JS-MKS-NPH phenotypic and genetic overlap and gene discovery time line. (a) Coarse phenotypic spectrum, from severe MKS to milder JS. This schematic is based on overlapping genetic etiology and phenotypic manifestations. (b) Overlap of genetic etiology from the JS-MKS-NPH spectrum. Genes associated with JS are in blue, those associated with MKS are in purple, and those associated with isolated NPH are in red, with overlap as indicated by shading. (c) Time line of published JS-MKS-NPH-associated genes. Abbreviations: JS, Joubert syndrome; MKS, Meckel syndrome; MRI, magnetic resonance imaging; MTS, molar tooth sign; NPH, nephronophthisis.

Figure 3

Genetic causes in a large JS cohort, showing the proportion of individuals with JS who carry two rare deleterious variants in each gene. Each bar is broken down to illustrate the relative frequency of the observed variants in each gene: Green indicates two missense variants or small in-frame indels, blue indicates one truncating and one missense variant (including small in-frame indels), red indicates two truncating variants (including nonsense, frameshift, and canonical splice-site variants), and yellow indicates two larger deletions. For each bar, n indicates the total number of people with JS who have variants assessed in this graph. Abbreviations: indel, insertion or deletion; JS, Joubert syndrome. Figure adapted from Reference .

Figure 4

Proportions of individuals with JS, MKS, or isolated NPH who carry two rare deleterious variants in TMEM67. The colors on each bar illustrate the relative frequency of the variants in each diagnostic category: Green indicates two missense variants or small in-frame indels, blue indicates one truncating and one missense variant (including small in-frame indels), red indicates two truncating variants (including nonsense, frameshift and canonical splice-site variants), and yellow indicates two larger deletions.
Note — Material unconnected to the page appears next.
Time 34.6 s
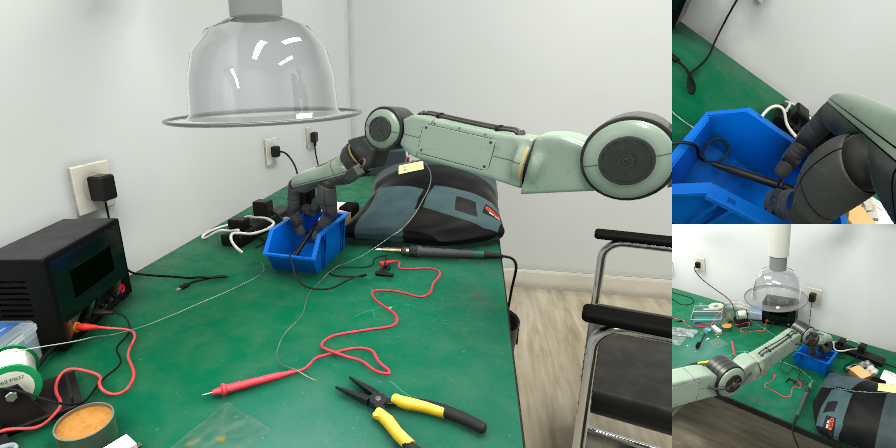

For each bar, n indicates the total number of people found in the literature with each diagnosis who have the variants assessed in this graph. Abbreviations: indel, insertion or deletion; JS, Joubert syndrome; MKS, Meckel syndrome; NPH, nephronophthisis.

Figure 5

JS-MKS-NPH protein localization and IFT. (a) JS-associated proteins grouped by their localization in steady-state cilia. The TZ is subdivided into the NPHP module (dark blue) and the MKS module (light blue). The ciliary membrane is continuous with the plasma membrane. (b) MKS-associated proteins grouped by their localization in steady-state cilia. (c) NPH-associated proteins grouped by their localization in steady-state cilia. (d) Transport of ciliary proteins by IFT components (green). The BBSome (orange) traffics receptors. Ciliary lipids (red) capture and retain specific proteins. Abbreviations: BBSome, protein complex involved in Bardet–Biedl syndrome; DAP, distal appendage; IFT, intraflagellar transport; JS, Joubert syndrome; MKS, Meckel syndrome; NPH, nephronophthisis; TZ, transition zone.

Figure 6

Mechanisms underlying ciliopathies. (a) Unique mechanisms underlying JS and BBS. (b) Diverse cellular dysfunction reported in the literature based on individual JS-MKS protein loss-of-function experiments across model organisms. Abbreviations: BBS, Bardet–Biedl syndrome; JS, Joubert syndrome; MKS, Meckel syndrome.